CA country that has played an important role through time, there are a lot of landmarks telling ancient stories scattered throughout the vast land. The wonders of Uzbekistan have a lot to offer for history fans all over the globe; architectural miracles and astonishing sites will sweep you off your feet and make you feel like Alice in Wonderland.
Featured Photo: The Enchanting Bukhara. Credit: Boomsbeat
Itchan Kala, Khiva
Protected by a 10-meter brick wall, Itchan Kala, the inside town of the Khiva oasis was a significant place for caravans back in the day; before embarking on the journey into Iran, they would stop and rest here. The inner town has been named a UNESCO World Heritage Site, and judging by the breath-taking beauty of the buildings, it’s no wonder. The monuments here are perfect examples of Muslim architecture; these buildings should definitely be on your bucket list. Among them is the Kuhna Ark, the Medressa, the turquoise-roofed Kalta Minor Minaret, the Juma Mosque and the Islam Khodja Minaret.
Ak-Saray Palace, Shakhrisabz
Also a UNESCO World Heritage Site; if you want to lay your eyes on something vibrant and amazing, Ak-Saray Palace is the way to go. The name means “white palace” in Uzbek, and it really is an astoundingly grandiose building. The construction started under Amir Timur and finished 24 years later, just a couple of months before the conqueror died. There are numerous courtyards around the palace and also a large number of buildings. However, even though the size of the palace is really impressing, you’ll completely fall in love with the colourful tiles and golden sapphire decorations.

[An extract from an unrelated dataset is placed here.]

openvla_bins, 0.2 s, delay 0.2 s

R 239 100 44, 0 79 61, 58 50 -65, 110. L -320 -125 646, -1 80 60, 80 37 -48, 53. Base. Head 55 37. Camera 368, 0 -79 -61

The city of Bukhara is a place where you’ll want to stay forever, merely to be surrounded by beauty all the time, till the end of your life. Not surprisingly, the historic center of Bukhara is also a UNESCO World Heritage Site; situated right on the Silk Road and more than 2,000 years old, this city’s allure deserves to be preserved. If you’re curious about how a medieval town in Central Asia might have looked like, Bukhara will take you on a journey back in time so you can see. There are many 17th century madrasas that you should check out, and the tomb of Ismail Samani is a must-see.

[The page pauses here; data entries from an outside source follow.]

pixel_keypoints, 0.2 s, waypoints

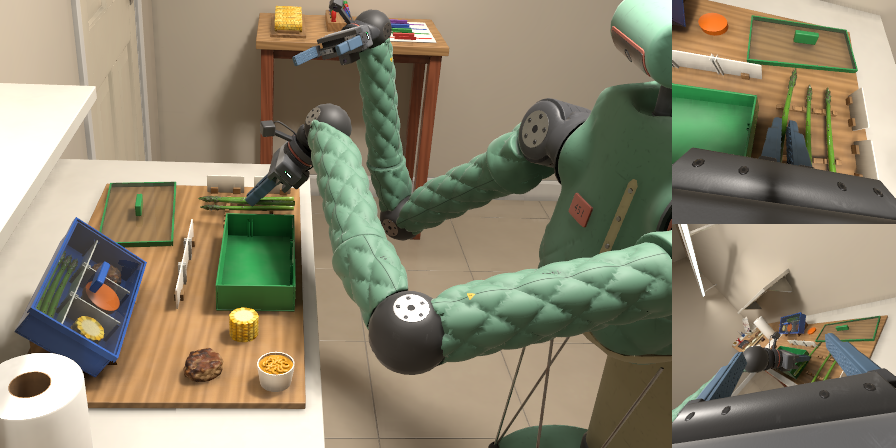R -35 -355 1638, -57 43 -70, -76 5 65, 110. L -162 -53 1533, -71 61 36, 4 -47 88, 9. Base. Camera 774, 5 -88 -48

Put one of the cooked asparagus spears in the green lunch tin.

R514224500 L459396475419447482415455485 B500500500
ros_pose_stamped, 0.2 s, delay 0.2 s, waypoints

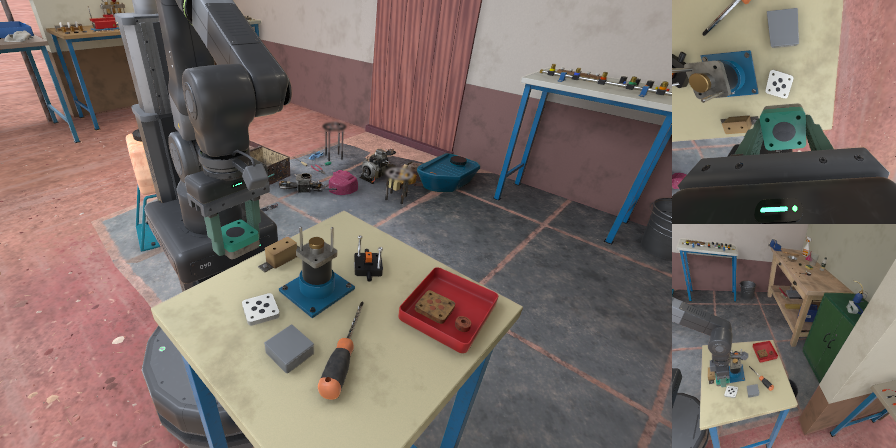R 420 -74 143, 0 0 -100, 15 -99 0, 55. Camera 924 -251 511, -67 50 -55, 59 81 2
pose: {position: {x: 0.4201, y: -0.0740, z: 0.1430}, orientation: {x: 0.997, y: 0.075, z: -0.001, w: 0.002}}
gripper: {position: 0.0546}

Registan Square, Samarkand
Situated at the center of the ancient city of Samarkand, Registan Square is famous for its three madrasas, boasting of different exquisite architectural elements and entrances facing each other. It is said that these three buildings, the Ulughbek Madrasa, the Sher-Dor Madrasa and the Tilla-Kori Madrassa are the reasons why Samarkand was listed as a UNESCO World Heritage Site in 2001.

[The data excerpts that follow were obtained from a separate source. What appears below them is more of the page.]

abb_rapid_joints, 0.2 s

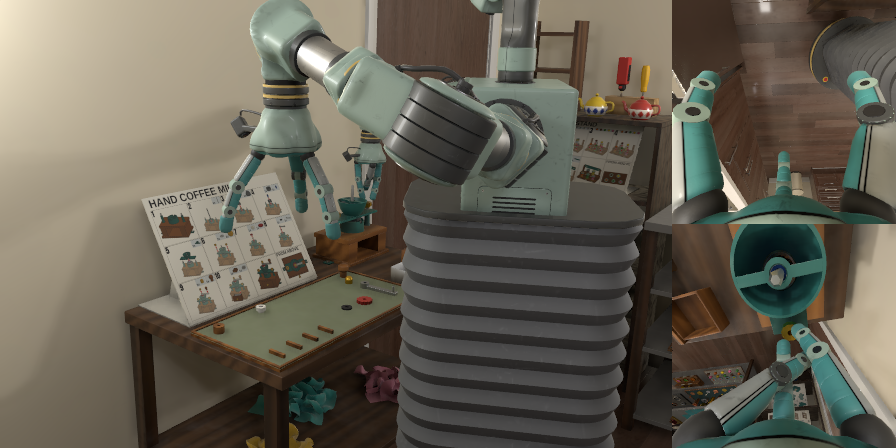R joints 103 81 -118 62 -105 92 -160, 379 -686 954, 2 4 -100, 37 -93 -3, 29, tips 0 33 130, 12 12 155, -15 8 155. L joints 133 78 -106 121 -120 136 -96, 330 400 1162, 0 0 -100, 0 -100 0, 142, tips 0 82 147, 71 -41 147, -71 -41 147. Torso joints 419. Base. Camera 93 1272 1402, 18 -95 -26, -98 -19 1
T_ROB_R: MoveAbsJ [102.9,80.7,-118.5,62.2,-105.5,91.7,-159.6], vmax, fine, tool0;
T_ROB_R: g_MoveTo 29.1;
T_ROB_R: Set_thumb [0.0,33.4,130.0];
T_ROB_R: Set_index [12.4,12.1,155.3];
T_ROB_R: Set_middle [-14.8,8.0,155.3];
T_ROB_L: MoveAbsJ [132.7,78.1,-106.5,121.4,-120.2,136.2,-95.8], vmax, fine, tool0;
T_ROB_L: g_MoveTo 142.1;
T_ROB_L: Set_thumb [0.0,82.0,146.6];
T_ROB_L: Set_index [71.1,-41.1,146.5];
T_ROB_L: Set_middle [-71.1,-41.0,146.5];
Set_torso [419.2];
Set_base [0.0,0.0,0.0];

One of the most amazing wonders of Uzbekistan, this was the sacred burial site of royals and nobles. The Persian meaning of the word is “the living king,” and the site was a very important place of pilgrimage during the Middle Ages. The legend surrounding the name of Shah-i-Zinda is that Kusam ibn Abbas, one of prophet Muhhammad’s cousins, was beheaded for preaching Islam. However, he took his head and escaped underground and continued to live. Tombs and mausoleums around the necropolis look nothing somber, however; they are azure coloured and beautifully embellished.
Guri Amir, Samarkand
The mausoleum of Amir Timur and his descendants, this building looks like a scene from Disney’s Aladdin. Built at the beginning of the 15th century, the buildings attest to the careful craftsmanship of medieval builders; the proportions are accurate, the light and dark blue glazed bricks are arranged elegantly, the rosettes mimic the starry night sky. The inside is equally magical, with onyx and marble almost everywhere and paintings inlaid with semiprecious stones.
It may be a small town, but it has more historical significance than many metropolises. The age of Karshi is more than 2,700 years, and since it was located on the Silk Road that lead through Central Asia and India to Afghanistan, it was a preferred spot for invaders. Even Alexander the Great tried to conquer this town and was amazed by the heart of locals and their love for independence. The name “Karshi” only came after 1364, when Tamerlane ordered the construction of the fortified palace (the name also means “fortification” in Turkic language.) There are many mosques and bath-houses that are worth seeing in the city, and the brick bridge built over Kashkadaya River will blow you away for sure.